2. The Goalposts Keep Moving
What once seemed like a dream becomes just another number. Growth rewires your expectations faster than you’d think.
3. Most Advisors Are Just Window Dressing
They’re great for signaling legitimacy early on, but very few add real value. Set your expectations accordingly.
4. No One Cares Who Your Investors Are
Customers don’t care about your cap table. Raise from who believes in you, build the product, and the Tier 1s will follow — just like ours did.
5. Remote Work Is a Superpower
We’ve embraced it fully — it unlocks talent, flexibility, lifestyle, and happiness. I’d rather hang at the DMV than commute daily again.
6. Having Cofounders Is Underrated
When things break — and they always do — having partners in the trenches makes all the difference.
7. Tough Conversations > Avoidance
Firing, demotions, feedback — the fear is always worse than the reality. Don’t carry emotional baggage longer than you need to.
8. Dogfood Your Product
I use Beehiiv every day — for this newsletter, for our site, for everything. It keeps me close to the experience and accountable.

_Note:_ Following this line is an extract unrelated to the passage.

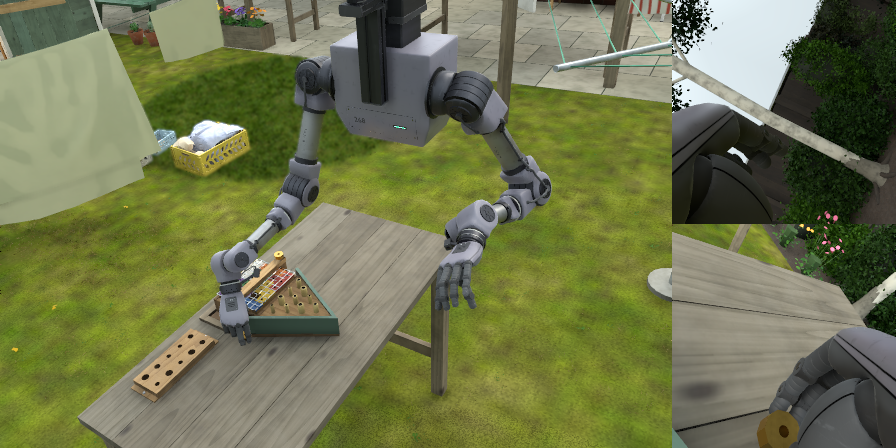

9. The CEO Role Changes Fast
You start building product. You end up building systems, culture, and people. Embrace the shift.

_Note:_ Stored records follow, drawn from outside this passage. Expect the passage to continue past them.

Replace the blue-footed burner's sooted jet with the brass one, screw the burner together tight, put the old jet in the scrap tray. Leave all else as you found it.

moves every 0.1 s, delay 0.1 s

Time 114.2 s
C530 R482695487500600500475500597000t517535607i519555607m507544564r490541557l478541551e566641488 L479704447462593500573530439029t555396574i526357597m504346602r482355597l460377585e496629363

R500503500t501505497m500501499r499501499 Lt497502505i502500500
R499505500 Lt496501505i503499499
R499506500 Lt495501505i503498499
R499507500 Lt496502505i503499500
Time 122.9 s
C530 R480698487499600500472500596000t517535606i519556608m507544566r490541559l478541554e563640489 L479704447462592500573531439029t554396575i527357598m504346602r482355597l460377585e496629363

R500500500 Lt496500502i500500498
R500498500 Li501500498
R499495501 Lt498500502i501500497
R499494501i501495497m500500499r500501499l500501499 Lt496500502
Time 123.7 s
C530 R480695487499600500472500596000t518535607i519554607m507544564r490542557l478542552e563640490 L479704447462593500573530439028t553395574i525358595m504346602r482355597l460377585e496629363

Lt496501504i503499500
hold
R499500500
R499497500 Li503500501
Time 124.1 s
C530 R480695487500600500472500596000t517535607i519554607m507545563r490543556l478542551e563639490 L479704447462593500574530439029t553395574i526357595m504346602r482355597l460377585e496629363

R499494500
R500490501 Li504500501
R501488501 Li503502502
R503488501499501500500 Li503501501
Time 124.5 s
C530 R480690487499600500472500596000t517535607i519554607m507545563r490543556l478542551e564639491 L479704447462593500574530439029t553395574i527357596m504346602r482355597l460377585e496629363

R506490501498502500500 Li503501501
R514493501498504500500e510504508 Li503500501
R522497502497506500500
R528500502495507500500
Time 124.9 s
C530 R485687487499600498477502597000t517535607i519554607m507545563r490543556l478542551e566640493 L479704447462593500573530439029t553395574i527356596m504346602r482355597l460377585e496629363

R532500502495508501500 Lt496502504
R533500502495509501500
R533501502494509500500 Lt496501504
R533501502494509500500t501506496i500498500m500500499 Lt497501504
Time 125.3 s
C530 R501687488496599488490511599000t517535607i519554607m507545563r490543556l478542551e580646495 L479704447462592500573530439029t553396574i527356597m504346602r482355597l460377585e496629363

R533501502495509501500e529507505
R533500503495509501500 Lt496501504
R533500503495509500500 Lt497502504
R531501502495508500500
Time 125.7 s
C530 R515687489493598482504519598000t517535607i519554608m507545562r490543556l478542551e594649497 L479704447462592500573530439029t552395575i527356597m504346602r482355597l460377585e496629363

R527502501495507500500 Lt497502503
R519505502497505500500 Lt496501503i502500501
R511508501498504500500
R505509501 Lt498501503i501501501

10. Storytelling Is a Superpower
It’s not just about motivating your team — it’s about building belief, alignment, and momentum.
11. There’s No Playbook
We lost a cofounder early on. GoDaddy wiped user sites. We acquired two companies. There is no prep for this — only response.
12. Shared Upside Drives Ownership
Everyone at Beehiiv has meaningful equity. When the whole team has skin in the game, magic happens.
13. Ownership Drives Excellence
If no one owns something, it doesn’t improve. Assign clear ownership, or expect mediocrity.
14. Transparency Wins
I share numbers, decks, and updates internally. Treat people like adults — they’ll repay it with trust and action.
15. Mental Health Is Not Optional
I fooled myself into thinking fitness was enough. It wasn’t. Don’t ignore your mind.
16. Founder Friends Are Lifelines
Other founders get it. Time with them = fuel. That’s why I run founder retreats regularly.
17. Speed Is the Ultimate Advantage
In the early days, speed was our moat. Build fast, ship faster, iterate always. Speed compounds.
18. Mediocrity Infects
A single “meh” hire can bring the whole team down. Don’t wait to part ways. Excellence or nothing.
19. You Have to Love the Game
I work 14-hour days and still want more. If you don’t love the process, no outcome will be worth it.
“I didn’t want to be rich. I didn’t want to be famous. I didn’t even want to be happy. I wanted to be great.” — Bruce Springsteen
20. The Best Is Still Ahead
After $30K MRR, someone told me, “You’ll hit $300K before you know it.” They were right. Small improvements compound. Every day, 1% better. That’s the whole game.